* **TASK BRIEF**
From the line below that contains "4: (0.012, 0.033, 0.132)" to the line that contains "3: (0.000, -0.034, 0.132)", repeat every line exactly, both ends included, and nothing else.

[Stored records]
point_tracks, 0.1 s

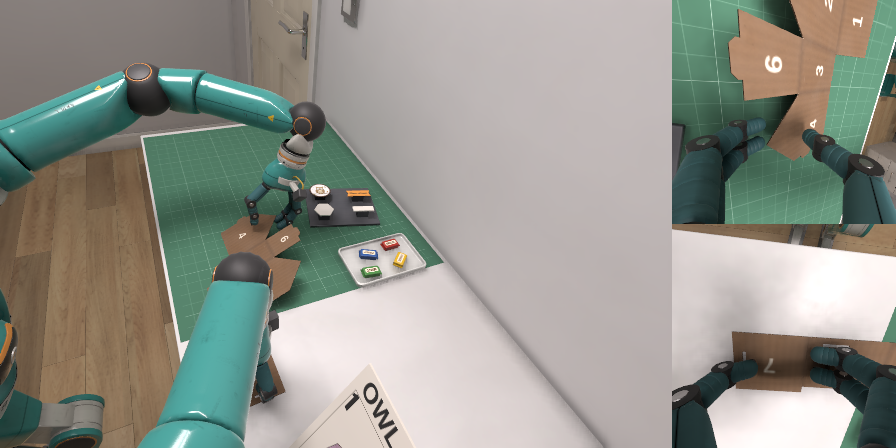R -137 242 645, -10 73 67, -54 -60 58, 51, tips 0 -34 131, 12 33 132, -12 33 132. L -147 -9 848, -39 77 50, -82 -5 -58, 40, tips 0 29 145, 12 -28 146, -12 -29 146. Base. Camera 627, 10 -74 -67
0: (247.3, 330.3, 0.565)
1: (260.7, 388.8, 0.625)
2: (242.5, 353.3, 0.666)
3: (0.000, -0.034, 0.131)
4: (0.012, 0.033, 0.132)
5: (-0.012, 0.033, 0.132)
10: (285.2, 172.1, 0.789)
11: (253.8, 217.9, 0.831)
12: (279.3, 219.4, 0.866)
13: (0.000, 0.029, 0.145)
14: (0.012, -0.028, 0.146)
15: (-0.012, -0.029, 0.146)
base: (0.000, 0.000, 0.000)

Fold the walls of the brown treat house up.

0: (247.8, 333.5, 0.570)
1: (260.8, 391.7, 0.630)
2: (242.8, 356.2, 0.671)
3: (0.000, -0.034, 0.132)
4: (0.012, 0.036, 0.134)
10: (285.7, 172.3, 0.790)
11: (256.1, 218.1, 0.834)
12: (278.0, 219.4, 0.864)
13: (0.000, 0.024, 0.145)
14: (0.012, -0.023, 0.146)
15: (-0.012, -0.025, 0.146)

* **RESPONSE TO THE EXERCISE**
4: (0.012, 0.033, 0.132)
5: (-0.012, 0.033, 0.132)
10: (285.2, 172.1, 0.789)
11: (253.8, 217.9, 0.831)
12: (279.3, 219.4, 0.866)
13: (0.000, 0.029, 0.145)
14: (0.012, -0.028, 0.146)
15: (-0.012, -0.029, 0.146)
base: (0.000, 0.000, 0.000)

Fold the walls of the brown treat house up.

0: (247.8, 333.5, 0.570)
1: (260.8, 391.7, 0.630)
2: (242.8, 356.2, 0.671)
3: (0.000, -0.034, 0.132)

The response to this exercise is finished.